September 19, 2006
Contemporary Music Forum
In last week's Classical Music Agenda, I led with a concert on Sunday afternoon in the Corcoran Gallery of Art's acoustically splendid auditorium. It was the first concert of the season from the Contemporary Music Forum, but not even the Washington premiere of a major piece of new music, Paul Moravec's Tempest Fantasy, could draw more than a sparse audience.
The composer himself was on hand to give a brief presentation on Tempest Fantasy, which won him the Pulitzer Prize for Music in 2004. The piece for violin, clarinet/bass clarinet, cello, and piano was inspired by characters, lines, and scenes from Shakespeare's The Tempest. According to Moravec, he associated particular instruments with the three main characters: the high-flying violin with the air spirit Ariel, the bumbling bass clarinet with the earthy monster Caliban, and the melodious cello with the magician Prospero.
Moravec makes considerable demands on the players, for example, in the rip-roaring toccata-like first movement ("Ariel") with its wash of repeated notes, runs, and constant figuration in the piano. However, his basic language is surprisingly tonal, almost neo-Romantic. The four players handled the many challenges with aplomb, and it was a rare treat to hear the piece after the composer's own analysis of it.
In the first half, it was a much stranger and conceptually difficult piece that pleased me the most, Kaija Saariaho's Petals (1988), for which cellist Tobias Werner wired his instrument to an electronic device. The acoustic sound of the cello was augmented, amplified, echoed by the electronic complement. As commonly found in the "spectralist" music of this Finnish-born, Paris-based composer, there is little that can be described as melodic, but the ear is diverted by a coloristic approach to sound.
Pianist Audrey Andrist played well in opposition to a recorded track, derived from a piano but made to sound like a robotic automaton version of the instrument, in James Mobberley's Caution to the Winds (1987). The easiest piece on the ears was certainly the bluesy, toe-tapping Hop (1993), a piece by Paul Lanksy for violin (Lina Bahn) and marimba (Barry Dove). Not all modernist music has to be thorny and full of dissonance, and the Contemporary Music Forum gave its audience a pleasing cross-section of the trends of modern composition in this fine concert.

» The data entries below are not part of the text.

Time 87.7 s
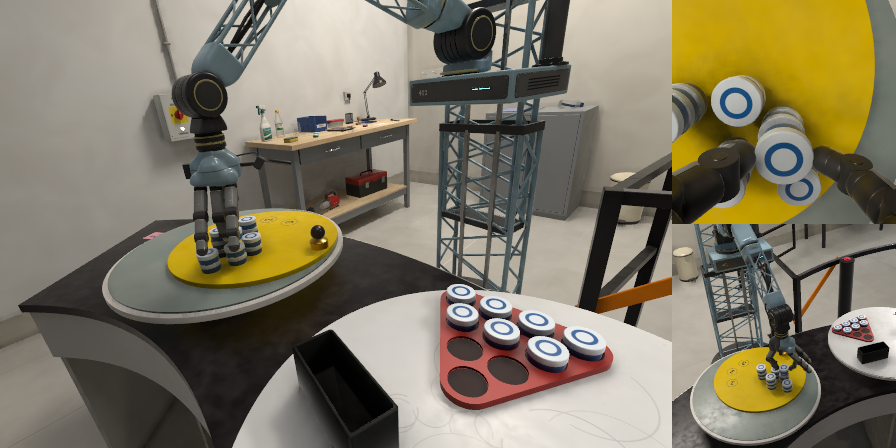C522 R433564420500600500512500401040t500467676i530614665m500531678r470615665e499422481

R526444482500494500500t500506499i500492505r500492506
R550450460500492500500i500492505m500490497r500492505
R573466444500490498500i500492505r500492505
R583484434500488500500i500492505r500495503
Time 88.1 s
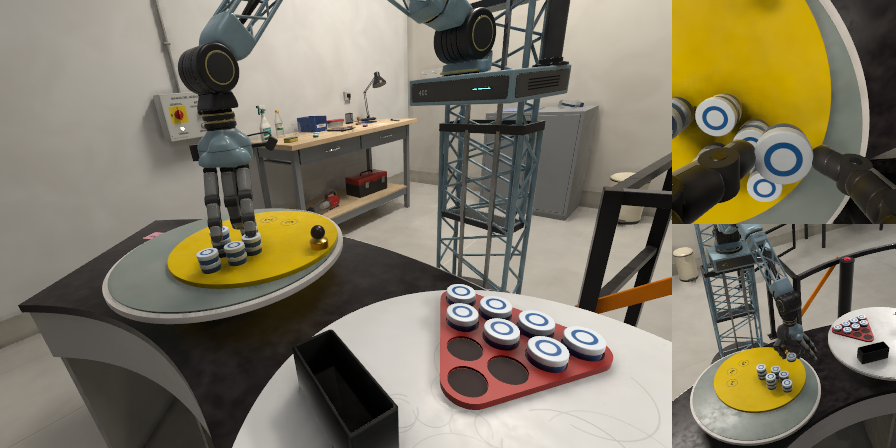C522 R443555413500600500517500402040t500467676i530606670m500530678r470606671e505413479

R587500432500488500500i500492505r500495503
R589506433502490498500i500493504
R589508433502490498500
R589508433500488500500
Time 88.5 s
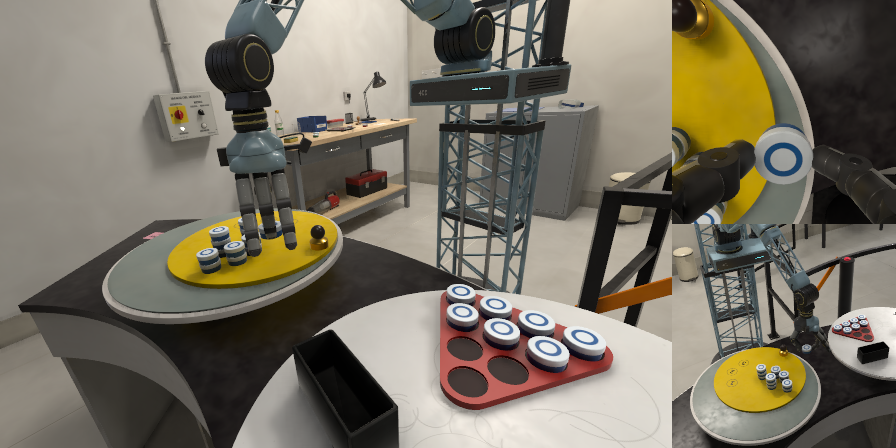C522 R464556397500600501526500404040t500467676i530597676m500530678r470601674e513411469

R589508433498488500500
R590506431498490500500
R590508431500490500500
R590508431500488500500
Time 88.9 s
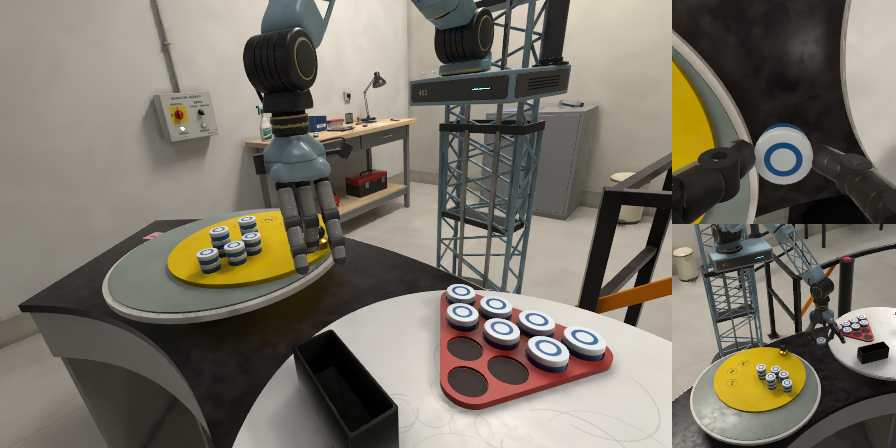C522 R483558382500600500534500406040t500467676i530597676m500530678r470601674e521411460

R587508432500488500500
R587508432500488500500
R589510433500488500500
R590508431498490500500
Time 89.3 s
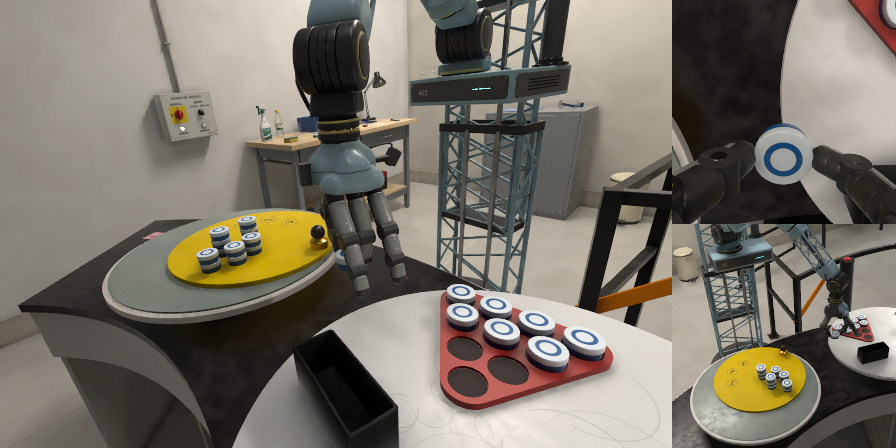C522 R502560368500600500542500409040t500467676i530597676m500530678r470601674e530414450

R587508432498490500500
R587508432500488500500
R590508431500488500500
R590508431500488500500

The Contemporary Music Forum will be back at the Corcoran on November 12, to give yet another Washington premiere, a piece by Roger Reynolds called Transfigured Wind IV for flute and electronics. The group will also perform Migrations for flute, clarinet, violin, ’cello, percussion and piano, a piece by Alexandra Gardner, a composer who is not only alive but also lives right here in Washington.